Tiristan: It's all in user. What I'm doing is pretty simple, I think... Does the fact that the file is open the whole time mean anything?
That means the profiler is wrong.
Printing 100000 lines to the console using python results in something like:
for i in xrange(100000):
print i
To console:
time python print.py
[...]
real 0m2.370s
user 0m0.156s
sys 0m0.232s
Versus:
time python test.py > /dev/null
real 0m0.133s
user 0m0.116s
sys 0m0.008s
My point is:
Your internal measurements and time show you do not gain anything from disabling output. Google Perf Tools says you should. Who's wrong?
_write$UNIX2003 is probably referring to the write POSIX system call, which outputs to the terminal.

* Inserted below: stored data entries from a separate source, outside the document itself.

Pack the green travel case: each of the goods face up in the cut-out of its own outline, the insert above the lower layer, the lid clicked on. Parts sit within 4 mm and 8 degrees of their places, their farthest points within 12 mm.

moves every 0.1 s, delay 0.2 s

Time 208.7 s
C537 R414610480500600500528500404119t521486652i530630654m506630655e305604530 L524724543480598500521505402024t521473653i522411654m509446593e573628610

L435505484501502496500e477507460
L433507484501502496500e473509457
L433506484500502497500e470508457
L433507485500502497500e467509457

I/O is very slow compared to almost anything else, so it makes sense that your program is spending a lot of time there if you are writing a fair bit of output.
I'm not sure why your program wouldn't speed up when you remove the output, but I can't really make a guess on only the information you've given. It would be nice to see some of the code, or even the perftools output when the cout statement is removed.
Google perftools collects samples of the call stack, so what you need is to get some visibility into those.
According to the doc, you can display the call graph at statement or address granularity. That should tell you what you need to know.